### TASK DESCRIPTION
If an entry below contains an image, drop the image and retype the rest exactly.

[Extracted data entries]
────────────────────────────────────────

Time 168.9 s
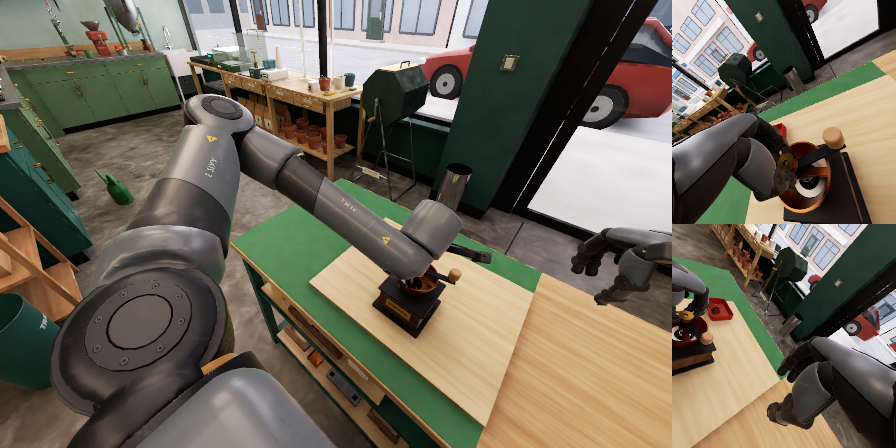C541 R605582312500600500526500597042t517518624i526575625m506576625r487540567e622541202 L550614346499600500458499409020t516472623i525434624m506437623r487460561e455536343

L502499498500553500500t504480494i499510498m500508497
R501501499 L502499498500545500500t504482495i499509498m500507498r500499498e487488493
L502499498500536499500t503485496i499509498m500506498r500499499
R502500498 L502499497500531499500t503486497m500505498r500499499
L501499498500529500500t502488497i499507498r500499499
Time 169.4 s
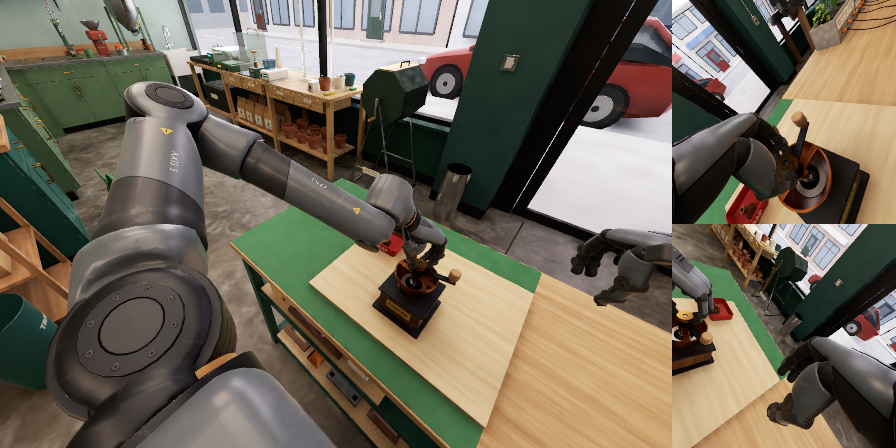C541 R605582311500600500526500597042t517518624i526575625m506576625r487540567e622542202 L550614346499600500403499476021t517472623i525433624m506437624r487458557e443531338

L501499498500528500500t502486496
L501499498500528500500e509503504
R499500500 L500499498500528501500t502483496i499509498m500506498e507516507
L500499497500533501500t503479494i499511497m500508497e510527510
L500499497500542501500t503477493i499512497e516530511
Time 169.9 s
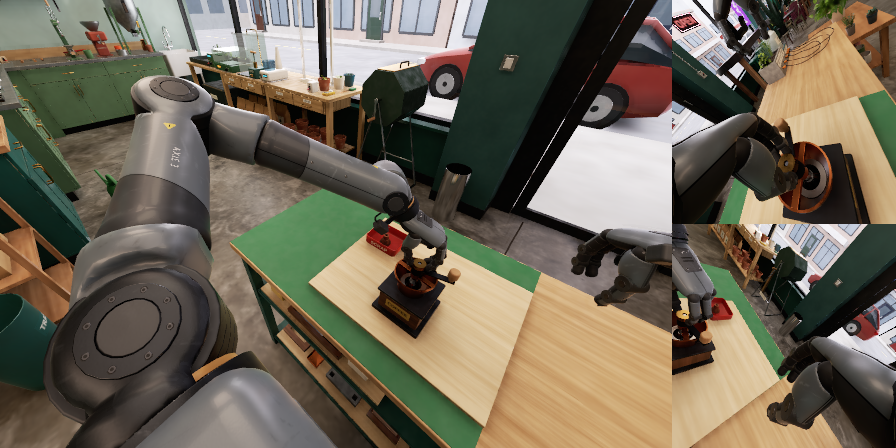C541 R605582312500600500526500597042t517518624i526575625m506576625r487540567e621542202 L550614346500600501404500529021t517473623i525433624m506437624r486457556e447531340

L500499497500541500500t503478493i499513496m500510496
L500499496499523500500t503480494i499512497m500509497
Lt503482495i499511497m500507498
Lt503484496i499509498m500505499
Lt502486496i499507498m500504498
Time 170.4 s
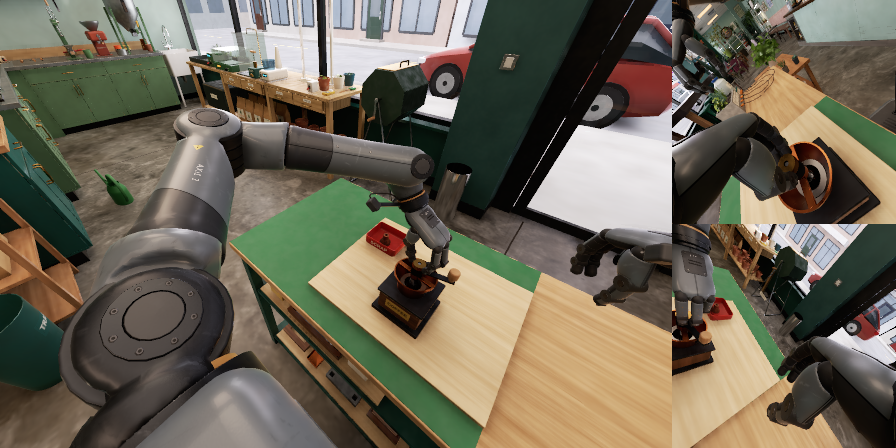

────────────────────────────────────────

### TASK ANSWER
Time 168.9 s
C541 R605582312500600500526500597042t517518624i526575625m506576625r487540567e622541202 L550614346499600500458499409020t516472623i525434624m506437623r487460561e455536343

L502499498500553500500t504480494i499510498m500508497
R501501499 L502499498500545500500t504482495i499509498m500507498r500499498e487488493
L502499498500536499500t503485496i499509498m500506498r500499499
R502500498 L502499497500531499500t503486497m500505498r500499499
L501499498500529500500t502488497i499507498r500499499
Time 169.4 s
C541 R605582311500600500526500597042t517518624i526575625m506576625r487540567e622542202 L550614346499600500403499476021t517472623i525433624m506437624r487458557e443531338

L501499498500528500500t502486496
L501499498500528500500e509503504
R499500500 L500499498500528501500t502483496i499509498m500506498e507516507
L500499497500533501500t503479494i499511497m500508497e510527510
L500499497500542501500t503477493i499512497e516530511
Time 169.9 s
C541 R605582312500600500526500597042t517518624i526575625m506576625r487540567e621542202 L550614346500600501404500529021t517473623i525433624m506437624r486457556e447531340

L500499497500541500500t503478493i499513496m500510496
L500499496499523500500t503480494i499512497m500509497
Lt503482495i499511497m500507498
Lt503484496i499509498m500505499
Lt502486496i499507498m500504498
Time 170.4 s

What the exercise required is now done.